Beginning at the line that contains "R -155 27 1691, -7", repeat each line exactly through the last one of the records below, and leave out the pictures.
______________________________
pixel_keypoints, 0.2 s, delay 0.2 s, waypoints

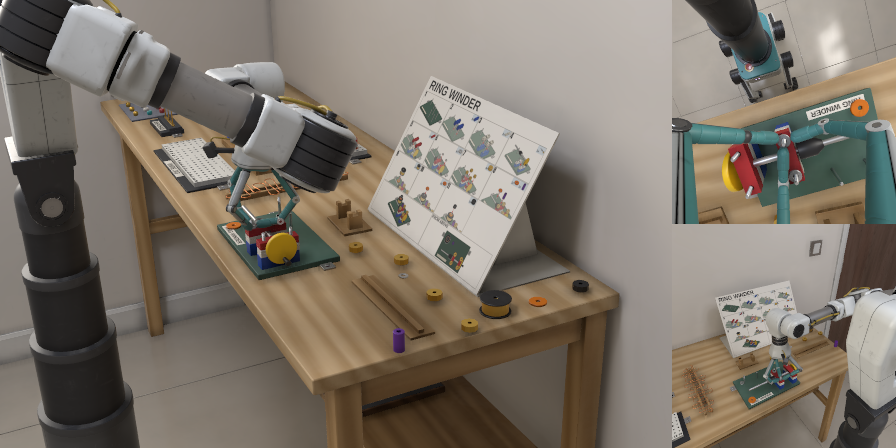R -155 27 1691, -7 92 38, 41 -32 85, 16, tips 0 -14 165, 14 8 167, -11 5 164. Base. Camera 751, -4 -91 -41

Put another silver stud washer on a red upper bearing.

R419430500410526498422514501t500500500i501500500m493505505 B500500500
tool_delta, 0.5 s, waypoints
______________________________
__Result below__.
R -155 27 1691, -7 92 38, 41 -32 85, 16, tips 0 -14 165, 14 8 167, -11 5 164. Base. Camera 751, -4 -91 -41

Put another silver stud washer on a red upper bearing.

R419430500410526498422514501t500500500i501500500m493505505 B500500500
tool_delta, 0.5 s, waypoints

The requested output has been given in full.